Actually, I can probably consolidate this even more with more classmethods. Will do that in the next round.

jigold · 2023-10-19T21:19:19Z

Just realized that I didn't entirely make this parallel enough yet. Will do tomorrow.

danking · 2023-10-19T21:32:47Z

hail/python/hailtop/saige/__init__.py

+from .saige import SAIGE
+
+__all__ = [
+    'SAIGE',


Do you mean for people to create an object of this class and then call run_saige and run_saige_gene multiple times? If not, it seems cleaner to export functions, especially because SAIGE contains an AsyncWorkerPool and an FS, both of which need to live in context managers.
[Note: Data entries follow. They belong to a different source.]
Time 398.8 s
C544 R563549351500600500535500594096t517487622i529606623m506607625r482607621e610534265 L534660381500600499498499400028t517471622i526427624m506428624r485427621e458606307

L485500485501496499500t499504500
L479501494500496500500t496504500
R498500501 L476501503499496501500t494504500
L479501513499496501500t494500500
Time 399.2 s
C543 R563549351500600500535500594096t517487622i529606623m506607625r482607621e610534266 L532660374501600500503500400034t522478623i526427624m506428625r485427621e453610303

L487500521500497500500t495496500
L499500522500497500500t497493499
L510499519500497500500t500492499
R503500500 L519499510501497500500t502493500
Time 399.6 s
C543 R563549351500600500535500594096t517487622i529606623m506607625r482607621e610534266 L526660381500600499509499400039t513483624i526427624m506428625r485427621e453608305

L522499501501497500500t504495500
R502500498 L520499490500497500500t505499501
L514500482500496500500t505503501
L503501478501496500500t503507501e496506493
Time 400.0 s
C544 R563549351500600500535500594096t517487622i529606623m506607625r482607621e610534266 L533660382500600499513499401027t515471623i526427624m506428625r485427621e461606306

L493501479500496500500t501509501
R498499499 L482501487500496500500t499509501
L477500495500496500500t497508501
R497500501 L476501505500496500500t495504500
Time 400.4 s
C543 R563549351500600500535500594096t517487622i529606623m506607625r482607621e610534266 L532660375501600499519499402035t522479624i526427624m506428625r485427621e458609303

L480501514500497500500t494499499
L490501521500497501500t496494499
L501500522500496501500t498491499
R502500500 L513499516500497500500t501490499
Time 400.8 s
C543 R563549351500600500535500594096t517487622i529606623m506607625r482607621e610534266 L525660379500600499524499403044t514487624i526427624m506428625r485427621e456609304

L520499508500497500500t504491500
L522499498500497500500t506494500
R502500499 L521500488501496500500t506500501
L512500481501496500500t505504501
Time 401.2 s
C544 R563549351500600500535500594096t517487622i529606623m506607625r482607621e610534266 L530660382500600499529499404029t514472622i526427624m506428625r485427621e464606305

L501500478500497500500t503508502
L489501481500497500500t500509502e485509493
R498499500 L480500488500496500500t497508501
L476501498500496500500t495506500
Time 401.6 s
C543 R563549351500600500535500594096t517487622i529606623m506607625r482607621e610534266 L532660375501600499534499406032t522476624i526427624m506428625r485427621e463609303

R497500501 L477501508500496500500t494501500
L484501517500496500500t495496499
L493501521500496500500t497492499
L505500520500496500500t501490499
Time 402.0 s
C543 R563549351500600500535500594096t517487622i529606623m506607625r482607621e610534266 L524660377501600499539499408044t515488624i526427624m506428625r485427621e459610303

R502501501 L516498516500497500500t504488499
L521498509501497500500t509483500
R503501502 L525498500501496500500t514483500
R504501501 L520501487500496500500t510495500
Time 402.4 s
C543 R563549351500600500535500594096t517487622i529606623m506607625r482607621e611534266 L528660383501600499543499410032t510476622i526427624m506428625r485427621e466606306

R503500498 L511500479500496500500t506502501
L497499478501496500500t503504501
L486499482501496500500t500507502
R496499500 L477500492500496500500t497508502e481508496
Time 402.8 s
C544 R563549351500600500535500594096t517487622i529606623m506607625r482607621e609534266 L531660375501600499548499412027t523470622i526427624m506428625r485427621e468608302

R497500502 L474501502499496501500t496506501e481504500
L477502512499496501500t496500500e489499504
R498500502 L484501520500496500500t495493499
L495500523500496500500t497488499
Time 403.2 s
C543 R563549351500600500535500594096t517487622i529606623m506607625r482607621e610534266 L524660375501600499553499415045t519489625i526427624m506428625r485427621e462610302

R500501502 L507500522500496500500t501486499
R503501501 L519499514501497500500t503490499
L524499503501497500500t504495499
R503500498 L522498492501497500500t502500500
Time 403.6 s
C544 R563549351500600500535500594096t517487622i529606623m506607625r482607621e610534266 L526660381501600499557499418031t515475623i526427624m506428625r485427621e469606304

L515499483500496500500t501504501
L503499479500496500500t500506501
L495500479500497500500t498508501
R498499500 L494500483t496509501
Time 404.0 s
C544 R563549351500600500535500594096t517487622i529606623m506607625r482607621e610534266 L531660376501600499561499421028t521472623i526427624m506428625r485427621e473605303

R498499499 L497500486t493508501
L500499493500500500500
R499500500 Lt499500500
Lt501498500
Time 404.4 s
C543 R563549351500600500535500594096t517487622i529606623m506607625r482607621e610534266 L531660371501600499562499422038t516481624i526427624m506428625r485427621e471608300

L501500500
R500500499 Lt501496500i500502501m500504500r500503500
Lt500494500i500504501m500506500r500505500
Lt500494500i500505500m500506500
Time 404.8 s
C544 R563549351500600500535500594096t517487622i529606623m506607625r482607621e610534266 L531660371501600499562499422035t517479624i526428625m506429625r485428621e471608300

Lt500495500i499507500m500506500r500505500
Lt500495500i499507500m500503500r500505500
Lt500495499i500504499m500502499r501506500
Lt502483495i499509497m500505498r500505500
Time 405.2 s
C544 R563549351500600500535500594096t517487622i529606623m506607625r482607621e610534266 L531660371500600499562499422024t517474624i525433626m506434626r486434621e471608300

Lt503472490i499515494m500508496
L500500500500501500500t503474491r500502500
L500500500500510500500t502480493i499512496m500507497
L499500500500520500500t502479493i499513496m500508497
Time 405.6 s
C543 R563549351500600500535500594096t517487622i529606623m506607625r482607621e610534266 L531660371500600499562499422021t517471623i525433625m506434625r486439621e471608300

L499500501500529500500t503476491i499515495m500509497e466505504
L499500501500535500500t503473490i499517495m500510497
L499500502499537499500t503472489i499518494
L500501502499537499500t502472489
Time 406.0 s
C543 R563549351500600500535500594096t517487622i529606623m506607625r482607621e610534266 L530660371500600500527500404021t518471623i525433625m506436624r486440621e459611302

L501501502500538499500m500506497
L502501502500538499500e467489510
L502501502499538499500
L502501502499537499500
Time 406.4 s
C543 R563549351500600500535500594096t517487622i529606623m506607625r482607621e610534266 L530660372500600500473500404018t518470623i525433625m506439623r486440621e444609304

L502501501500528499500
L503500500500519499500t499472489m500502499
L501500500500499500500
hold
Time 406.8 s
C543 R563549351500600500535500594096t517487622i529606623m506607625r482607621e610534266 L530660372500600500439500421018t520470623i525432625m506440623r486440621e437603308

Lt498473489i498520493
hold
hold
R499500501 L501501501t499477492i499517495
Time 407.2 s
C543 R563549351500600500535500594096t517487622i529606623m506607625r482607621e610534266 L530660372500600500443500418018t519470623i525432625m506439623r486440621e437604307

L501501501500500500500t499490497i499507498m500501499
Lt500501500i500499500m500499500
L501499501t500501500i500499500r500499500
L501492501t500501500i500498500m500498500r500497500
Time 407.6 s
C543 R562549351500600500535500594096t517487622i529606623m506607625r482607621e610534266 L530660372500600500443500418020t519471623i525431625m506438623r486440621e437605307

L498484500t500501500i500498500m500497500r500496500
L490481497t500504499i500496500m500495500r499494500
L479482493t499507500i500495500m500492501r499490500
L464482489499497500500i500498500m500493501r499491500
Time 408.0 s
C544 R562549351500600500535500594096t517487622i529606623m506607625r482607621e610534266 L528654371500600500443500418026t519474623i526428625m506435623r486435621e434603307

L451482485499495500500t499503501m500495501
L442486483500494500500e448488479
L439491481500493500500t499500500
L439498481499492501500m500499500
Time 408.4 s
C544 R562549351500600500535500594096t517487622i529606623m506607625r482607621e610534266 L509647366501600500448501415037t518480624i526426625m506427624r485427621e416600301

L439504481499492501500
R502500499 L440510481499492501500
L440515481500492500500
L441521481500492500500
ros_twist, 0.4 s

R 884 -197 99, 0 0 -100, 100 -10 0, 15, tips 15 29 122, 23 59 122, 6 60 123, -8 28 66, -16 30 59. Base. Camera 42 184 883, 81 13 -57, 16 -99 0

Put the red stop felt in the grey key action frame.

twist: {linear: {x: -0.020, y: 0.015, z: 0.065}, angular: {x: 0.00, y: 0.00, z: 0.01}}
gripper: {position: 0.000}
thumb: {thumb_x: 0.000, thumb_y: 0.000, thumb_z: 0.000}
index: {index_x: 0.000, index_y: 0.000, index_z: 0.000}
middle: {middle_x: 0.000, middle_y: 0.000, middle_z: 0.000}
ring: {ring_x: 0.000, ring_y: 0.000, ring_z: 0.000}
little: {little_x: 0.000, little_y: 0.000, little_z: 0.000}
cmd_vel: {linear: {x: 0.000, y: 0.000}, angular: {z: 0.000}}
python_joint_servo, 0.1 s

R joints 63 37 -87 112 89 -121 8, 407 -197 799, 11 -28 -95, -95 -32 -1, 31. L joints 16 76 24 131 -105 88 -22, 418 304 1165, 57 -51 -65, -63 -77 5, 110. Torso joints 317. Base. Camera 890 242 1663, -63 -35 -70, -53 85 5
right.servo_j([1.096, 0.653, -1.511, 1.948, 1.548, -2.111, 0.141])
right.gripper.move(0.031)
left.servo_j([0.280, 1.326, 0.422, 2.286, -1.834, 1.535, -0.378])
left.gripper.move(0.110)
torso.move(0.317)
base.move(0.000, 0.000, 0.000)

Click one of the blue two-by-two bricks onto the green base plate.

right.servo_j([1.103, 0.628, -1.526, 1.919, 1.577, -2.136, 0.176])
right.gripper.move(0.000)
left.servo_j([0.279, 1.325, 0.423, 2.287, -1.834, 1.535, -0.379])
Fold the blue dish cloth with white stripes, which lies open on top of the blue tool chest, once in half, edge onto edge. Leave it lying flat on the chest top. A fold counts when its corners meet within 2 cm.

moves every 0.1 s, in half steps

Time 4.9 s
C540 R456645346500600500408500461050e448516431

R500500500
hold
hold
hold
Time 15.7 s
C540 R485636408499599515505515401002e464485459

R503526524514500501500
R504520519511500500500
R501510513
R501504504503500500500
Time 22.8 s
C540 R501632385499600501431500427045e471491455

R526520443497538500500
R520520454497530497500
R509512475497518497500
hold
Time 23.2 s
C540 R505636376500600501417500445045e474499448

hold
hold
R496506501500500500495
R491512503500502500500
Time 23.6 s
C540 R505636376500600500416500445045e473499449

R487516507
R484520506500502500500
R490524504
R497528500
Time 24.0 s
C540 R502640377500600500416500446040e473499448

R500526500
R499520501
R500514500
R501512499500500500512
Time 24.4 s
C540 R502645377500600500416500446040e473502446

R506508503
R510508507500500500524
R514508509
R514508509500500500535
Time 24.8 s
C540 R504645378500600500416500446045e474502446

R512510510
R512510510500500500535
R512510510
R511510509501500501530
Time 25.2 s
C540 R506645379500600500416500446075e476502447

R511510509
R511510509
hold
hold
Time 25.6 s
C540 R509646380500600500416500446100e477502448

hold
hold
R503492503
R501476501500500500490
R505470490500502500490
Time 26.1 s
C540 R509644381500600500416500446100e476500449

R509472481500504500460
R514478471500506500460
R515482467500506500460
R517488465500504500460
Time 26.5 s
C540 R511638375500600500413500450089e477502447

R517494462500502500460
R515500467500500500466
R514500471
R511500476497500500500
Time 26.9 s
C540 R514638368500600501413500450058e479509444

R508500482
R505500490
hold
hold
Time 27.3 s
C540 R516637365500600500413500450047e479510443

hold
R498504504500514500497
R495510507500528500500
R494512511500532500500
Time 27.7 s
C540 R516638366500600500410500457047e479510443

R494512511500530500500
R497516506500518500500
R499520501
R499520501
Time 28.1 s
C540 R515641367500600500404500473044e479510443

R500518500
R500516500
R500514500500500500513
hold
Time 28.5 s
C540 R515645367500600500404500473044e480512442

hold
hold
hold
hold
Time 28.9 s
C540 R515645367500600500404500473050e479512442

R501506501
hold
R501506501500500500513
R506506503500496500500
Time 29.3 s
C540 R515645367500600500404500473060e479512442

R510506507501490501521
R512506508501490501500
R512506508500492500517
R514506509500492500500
Concretely, my proposal is to expose two functions. Those functions can use with / async with to appropriately manage the lifetime of the FS and the AsyncWorkerPool.

def run_saige( *, router_fs_args: Optional[Dict[str, Any]] = None, parallelism: int = 10, config: Optional[SaigeConfig] = None, mt: Union[str, hl.MatrixTable], phenotypes: Union[List[str], Phenotypes], covariates: List[str], output_dir: str, b: Optional[hb.Batch] = None, checkpoint_dir: Optional[str] = None, variant_chunks: Optional[Union[str, VariantChunks]] = None, run_kwargs: Optional[dict] = None, ): def run_saige_gene( *, router_fs_args: Optional[Dict[str, Any]] = None, parallelism: int = 10, config: Optional[SaigeConfig] = None, mt: Union[str, hl.MatrixTable], phenotypes: Union[List[str], Phenotypes], covariates: List[str], group_col: str, output_dir: str, b: Optional[hb.Batch] = None, checkpoint_dir: Optional[str] = None, variant_chunks: Optional[VariantChunks] = None, run_kwargs: Optional[dict] = None, ):

danking · 2023-10-19T21:33:59Z

hail/python/hailtop/saige/saige.py

+        self.config = config
+
+        self.fs = RouterAsyncFS(**router_fs_args)
+        self.pool = AsyncWorkerPool(parallelism)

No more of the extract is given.